Binary Search Method

The problem of calculation of the setup/hold time of a circuit is similar to the problem of searching for an element in an already sorted set. A binary search is much faster and consequently more efficient than a standard linear search. This technique can also be applied to the search for a setup/hold time and can be accomplished through use of multiple MODIF sets and conditional stops. This technique is illustrated in Example 5.

.MODIF LOOP=4 STOP max_q LE 1.6 + tin += (7n) 1n +MODIF LOOP=2 STOP 1.6 LE max_q + tin -= 0.5n +MODIF LOOP=2 STOP max_q LE 1.6 + tin += 0.25n +MODIF LOOP=3 STOP 1.6 LE max_q + tin -= 0.1n

Example 5: Binary search of setup time using .MODIF.
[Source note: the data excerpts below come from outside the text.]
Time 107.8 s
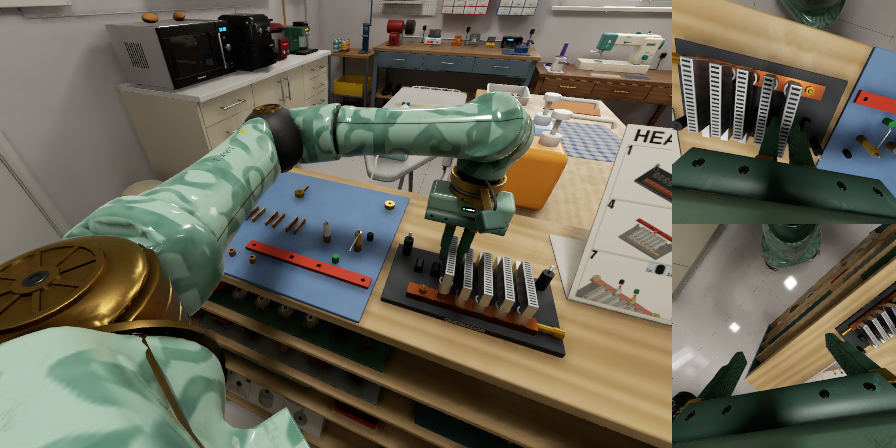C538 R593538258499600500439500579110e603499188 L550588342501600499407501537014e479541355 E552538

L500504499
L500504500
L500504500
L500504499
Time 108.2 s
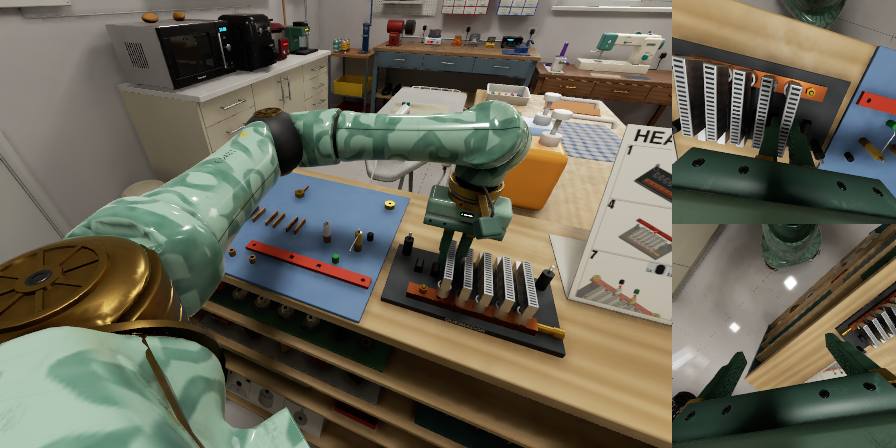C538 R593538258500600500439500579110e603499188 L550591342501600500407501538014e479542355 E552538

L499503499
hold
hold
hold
In this example, 'tin' is initially incremented in 1ns steps until the circuit fails. When this happens the second MODIF set will decrement 'tin' in 0.5ns intervals until the output voltage is again greater than 1.6V. At this stage the setup time has been calculated to a accuracy of 0.5ns. To get to the required resolution of 0.1ns, two more MODIF sets are used, with steps in 'tin' of 0.25ns and 0.1ns respectively.
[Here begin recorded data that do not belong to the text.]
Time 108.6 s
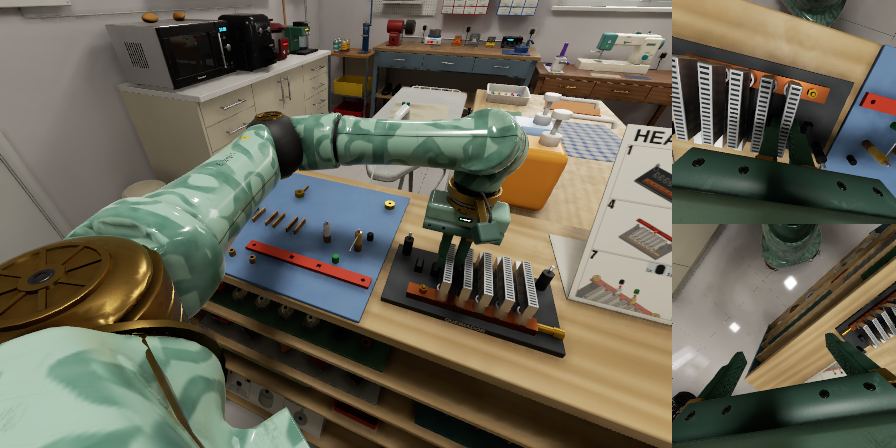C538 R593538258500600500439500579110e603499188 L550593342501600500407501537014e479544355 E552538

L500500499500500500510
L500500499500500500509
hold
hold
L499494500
This approach results in a calculation of
the setup time to the required accuracy in a worst case of 8 simulations,
as compared to the original 31 simulations. To increase the resolution
by a factor of 2, only 1 more simulation is needed, whereas with
the linear search, 31 more simulations are needed.

Conclusion

This article has discussed the use of the .MODIF
statement in the characterization of cells. This statement can greatly
increase the efficiency of characterization by reducing the number
of simulations required and performing all characterization stages
within one process. In a future article, some more advanced uses
of the MODIF statement in combination with the **SmartSpice**
command interpreter will be discussed.